Seifert surfaces and knot factorization Ittai Chorev, April 29th Knots are like integers - there is a "product", there are "primes", and there is "unique factorization". See Lickorish's book. None.
The Kauffman bracket and the Jones polynomial Yossi Regev, April 15th These are very simple and very powerful knot invariants. See almost any modern book on knot theory. None.

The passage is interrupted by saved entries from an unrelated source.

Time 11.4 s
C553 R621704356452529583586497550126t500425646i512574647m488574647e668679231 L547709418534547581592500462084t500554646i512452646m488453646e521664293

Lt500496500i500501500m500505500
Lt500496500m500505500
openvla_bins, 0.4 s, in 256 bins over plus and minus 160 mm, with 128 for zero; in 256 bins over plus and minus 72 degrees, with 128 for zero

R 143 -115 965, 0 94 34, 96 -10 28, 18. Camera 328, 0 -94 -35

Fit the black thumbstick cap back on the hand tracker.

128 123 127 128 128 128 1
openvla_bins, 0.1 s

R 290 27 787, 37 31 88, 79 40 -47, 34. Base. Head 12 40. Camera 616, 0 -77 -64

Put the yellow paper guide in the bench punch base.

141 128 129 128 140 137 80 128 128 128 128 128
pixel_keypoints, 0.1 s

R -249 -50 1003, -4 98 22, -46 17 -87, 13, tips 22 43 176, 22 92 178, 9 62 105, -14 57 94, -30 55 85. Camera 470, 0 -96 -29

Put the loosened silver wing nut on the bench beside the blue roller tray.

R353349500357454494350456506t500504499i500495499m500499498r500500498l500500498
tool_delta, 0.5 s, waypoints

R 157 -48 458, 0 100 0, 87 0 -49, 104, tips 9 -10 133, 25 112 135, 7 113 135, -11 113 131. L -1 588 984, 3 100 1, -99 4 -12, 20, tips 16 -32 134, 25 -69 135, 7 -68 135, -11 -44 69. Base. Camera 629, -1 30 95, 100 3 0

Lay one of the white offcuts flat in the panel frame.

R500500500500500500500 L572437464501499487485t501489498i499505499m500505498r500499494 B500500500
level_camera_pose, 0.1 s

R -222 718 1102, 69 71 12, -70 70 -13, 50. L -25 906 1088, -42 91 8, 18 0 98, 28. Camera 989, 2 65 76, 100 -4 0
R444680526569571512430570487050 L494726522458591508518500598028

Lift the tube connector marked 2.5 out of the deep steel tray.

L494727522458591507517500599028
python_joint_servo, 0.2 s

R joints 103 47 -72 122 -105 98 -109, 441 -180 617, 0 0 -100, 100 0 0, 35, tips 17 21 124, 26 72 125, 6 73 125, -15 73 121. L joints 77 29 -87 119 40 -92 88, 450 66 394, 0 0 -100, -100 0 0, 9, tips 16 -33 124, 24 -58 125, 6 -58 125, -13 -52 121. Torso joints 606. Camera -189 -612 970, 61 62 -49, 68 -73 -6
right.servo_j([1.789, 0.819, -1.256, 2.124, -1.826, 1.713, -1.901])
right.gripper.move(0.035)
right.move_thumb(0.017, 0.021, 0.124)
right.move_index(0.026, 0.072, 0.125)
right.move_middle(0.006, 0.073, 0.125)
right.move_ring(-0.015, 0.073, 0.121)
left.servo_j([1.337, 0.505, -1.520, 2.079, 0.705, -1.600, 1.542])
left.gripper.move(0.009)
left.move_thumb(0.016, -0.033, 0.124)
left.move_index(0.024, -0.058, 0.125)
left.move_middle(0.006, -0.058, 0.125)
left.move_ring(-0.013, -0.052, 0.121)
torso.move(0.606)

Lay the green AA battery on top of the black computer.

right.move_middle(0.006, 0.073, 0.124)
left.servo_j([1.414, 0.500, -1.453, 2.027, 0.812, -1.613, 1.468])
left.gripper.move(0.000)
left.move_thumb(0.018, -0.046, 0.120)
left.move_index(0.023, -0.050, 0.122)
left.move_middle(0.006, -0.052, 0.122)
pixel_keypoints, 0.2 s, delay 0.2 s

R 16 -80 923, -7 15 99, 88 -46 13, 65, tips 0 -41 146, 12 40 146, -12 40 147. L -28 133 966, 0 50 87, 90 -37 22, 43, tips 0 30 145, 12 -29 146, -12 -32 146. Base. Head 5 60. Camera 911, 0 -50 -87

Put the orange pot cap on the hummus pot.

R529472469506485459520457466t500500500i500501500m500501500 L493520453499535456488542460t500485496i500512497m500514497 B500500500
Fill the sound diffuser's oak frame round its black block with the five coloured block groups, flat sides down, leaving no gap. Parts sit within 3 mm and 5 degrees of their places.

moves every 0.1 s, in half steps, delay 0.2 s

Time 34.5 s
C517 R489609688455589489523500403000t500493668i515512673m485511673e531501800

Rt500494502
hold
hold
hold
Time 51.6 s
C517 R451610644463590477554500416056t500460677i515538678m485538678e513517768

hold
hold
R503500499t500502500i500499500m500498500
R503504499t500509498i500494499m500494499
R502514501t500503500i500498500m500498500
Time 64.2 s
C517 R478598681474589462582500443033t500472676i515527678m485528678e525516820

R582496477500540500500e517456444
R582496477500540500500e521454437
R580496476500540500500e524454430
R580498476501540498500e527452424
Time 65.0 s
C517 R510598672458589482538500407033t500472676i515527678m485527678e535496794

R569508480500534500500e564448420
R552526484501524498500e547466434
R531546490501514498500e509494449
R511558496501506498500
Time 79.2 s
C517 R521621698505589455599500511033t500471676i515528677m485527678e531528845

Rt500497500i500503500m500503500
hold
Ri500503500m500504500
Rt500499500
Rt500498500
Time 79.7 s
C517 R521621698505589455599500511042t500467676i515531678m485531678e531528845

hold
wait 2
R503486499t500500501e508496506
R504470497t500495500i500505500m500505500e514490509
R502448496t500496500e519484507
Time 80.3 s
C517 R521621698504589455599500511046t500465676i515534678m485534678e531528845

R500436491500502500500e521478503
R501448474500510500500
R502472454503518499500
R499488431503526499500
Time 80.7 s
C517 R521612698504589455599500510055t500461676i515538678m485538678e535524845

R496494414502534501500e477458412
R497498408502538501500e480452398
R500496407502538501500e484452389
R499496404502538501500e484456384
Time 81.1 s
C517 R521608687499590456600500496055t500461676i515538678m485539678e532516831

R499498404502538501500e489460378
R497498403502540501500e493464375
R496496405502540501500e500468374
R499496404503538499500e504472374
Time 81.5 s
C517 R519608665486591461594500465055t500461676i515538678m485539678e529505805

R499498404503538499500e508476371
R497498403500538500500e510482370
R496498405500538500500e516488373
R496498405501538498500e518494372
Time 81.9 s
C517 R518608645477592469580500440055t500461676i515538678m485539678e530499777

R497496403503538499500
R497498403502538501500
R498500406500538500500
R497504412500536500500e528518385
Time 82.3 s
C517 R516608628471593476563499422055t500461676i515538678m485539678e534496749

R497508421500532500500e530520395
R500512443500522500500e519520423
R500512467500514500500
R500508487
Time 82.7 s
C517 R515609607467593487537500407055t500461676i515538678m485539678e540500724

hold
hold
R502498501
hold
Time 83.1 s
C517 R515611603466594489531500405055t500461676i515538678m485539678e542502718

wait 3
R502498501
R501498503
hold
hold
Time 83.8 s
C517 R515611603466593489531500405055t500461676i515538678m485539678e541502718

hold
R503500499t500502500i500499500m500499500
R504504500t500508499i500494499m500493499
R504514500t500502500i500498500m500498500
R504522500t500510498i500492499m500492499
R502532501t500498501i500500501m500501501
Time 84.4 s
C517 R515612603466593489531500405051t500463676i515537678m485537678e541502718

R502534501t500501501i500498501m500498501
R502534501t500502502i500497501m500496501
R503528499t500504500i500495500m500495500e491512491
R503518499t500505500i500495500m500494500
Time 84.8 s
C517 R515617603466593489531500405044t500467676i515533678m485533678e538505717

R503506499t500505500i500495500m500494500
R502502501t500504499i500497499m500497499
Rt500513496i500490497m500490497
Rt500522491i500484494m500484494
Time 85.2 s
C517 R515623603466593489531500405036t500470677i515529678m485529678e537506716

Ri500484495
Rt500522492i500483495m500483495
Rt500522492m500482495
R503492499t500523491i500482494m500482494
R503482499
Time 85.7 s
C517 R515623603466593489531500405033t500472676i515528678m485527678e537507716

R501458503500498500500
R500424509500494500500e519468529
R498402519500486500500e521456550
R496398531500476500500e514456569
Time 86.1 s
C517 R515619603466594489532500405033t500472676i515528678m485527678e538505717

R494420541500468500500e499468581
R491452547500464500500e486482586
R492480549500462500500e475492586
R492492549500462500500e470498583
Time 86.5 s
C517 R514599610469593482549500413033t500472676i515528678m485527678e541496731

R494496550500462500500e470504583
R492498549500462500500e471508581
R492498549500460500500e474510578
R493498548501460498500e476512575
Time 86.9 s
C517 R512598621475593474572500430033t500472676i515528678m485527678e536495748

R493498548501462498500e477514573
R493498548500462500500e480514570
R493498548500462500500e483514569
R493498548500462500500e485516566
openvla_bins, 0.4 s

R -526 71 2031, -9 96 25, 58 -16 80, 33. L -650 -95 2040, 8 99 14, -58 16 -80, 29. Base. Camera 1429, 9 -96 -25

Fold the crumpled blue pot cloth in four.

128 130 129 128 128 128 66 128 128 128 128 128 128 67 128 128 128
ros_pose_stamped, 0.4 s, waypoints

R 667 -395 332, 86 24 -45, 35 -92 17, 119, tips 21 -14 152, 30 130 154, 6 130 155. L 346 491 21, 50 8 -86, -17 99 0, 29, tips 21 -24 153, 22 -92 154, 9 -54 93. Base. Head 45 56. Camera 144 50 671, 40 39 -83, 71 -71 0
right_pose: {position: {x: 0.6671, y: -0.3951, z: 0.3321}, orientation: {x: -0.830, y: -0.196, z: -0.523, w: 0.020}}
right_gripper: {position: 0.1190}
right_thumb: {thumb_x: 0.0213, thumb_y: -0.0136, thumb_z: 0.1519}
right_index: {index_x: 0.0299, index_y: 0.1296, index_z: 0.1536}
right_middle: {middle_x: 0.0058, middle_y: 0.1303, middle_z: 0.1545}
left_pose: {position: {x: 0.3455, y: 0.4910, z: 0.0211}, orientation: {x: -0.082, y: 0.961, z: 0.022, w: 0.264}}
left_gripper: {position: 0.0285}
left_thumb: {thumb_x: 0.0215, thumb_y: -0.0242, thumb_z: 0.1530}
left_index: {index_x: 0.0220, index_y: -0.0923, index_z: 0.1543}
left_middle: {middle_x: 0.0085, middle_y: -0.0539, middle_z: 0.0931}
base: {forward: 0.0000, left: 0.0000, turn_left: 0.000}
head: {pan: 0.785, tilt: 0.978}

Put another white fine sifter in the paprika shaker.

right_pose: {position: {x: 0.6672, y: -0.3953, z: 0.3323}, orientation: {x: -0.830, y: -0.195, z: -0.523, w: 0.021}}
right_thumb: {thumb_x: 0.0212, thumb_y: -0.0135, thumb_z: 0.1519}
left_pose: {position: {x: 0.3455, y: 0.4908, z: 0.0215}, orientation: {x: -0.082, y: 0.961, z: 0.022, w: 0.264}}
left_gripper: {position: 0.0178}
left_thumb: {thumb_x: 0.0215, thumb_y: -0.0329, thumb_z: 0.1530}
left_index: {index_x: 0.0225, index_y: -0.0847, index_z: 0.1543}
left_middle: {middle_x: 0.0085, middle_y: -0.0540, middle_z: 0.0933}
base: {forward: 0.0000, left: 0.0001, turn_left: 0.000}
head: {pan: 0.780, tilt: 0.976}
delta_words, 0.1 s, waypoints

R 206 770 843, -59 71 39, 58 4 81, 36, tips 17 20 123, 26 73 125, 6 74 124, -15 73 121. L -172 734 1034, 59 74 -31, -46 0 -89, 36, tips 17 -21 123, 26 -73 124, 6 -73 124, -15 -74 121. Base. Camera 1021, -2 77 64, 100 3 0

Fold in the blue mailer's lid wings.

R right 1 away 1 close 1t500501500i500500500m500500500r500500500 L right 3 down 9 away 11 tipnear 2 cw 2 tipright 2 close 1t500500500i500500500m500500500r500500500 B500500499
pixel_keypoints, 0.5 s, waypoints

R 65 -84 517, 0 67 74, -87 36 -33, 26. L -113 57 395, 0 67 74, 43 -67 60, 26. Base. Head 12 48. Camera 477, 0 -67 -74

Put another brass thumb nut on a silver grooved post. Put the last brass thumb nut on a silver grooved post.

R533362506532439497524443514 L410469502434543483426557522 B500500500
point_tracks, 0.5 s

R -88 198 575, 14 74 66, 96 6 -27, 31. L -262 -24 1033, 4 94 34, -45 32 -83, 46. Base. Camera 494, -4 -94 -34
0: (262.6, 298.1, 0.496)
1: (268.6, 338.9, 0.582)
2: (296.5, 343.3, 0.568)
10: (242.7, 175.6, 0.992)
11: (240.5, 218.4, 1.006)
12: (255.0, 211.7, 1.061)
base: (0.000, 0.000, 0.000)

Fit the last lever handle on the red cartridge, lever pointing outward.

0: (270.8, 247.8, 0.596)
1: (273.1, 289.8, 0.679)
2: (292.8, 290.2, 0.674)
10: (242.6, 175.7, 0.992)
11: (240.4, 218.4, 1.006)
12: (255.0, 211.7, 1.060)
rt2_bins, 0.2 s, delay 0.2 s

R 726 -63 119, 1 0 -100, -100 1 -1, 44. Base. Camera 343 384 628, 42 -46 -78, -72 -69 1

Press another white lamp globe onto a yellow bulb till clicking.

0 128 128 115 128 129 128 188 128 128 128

Khovanov's categorification of the Jones polynomial   A new and very surprising extension of the Jones polynomial using homological algebra. Hot but difficult! See my paper On Khovanov's Categorification of the Jones Polynomial. The Jones polynomial
The geometry of alternating links Tom Erez, June 10 These are links whose diagrams alternate up-down-up-down... They are particularly well behaved. See Lickorish's book. Seifert surfaces and factorization
The Jones polynomial of alternating links Tomer Avidor, May 6 See Lickorish's book. The Jones polynomial
The Alexander polynomial   A classical invariant deeply rooted in algebraic topology. See Lickorish's book and many other sources. Seifert surfaces, linking numbers.
The fundamental group   The fundamental group of a knot complement is an extremely strong invariant of the knot, it's easy to compute, but... See any book on knot theory. None.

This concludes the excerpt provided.